4 Conclusion & Future work

This paper gives an overview of the TUM Autonomous Motorsport team activities and the reasoning to enter the Indy Autonomous Challenge, the first wheel-to-wheel race with full-scale autonomous racecars. The key advantage with respect to standard urban scenario testing is a much higher likelihood of unstructured multi-vehicle situations as well as maneuvers at the handling limits. This supports innovation in these areas and will help solving the difficult edge-cases in autonomous driving.

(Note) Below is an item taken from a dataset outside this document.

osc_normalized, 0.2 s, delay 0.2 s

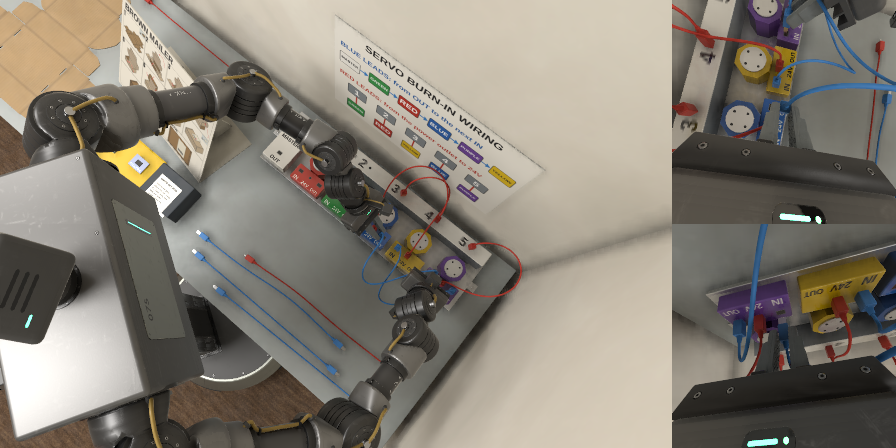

In the second part of the paper, we gave insights on our development priorities by analyzing three key performance indicators for autonomous vehicle racing: Robust motion control at the handling limits, fast reaction times in multi-vehicle scenarios as well as high sensor detection range.

Our current focus lies on adopting the developed software stack to the Dallara AV-21 racing vehicle and preparation of the first test sessions in June 2021. We are going to validate our models and algorithms on the Indianapolis Motor Speedway and expect further insights into the interplay of the algorithms under real-world conditions. Furthermore, several of the algorithms used are already or will be published soon on our GitHub page [40].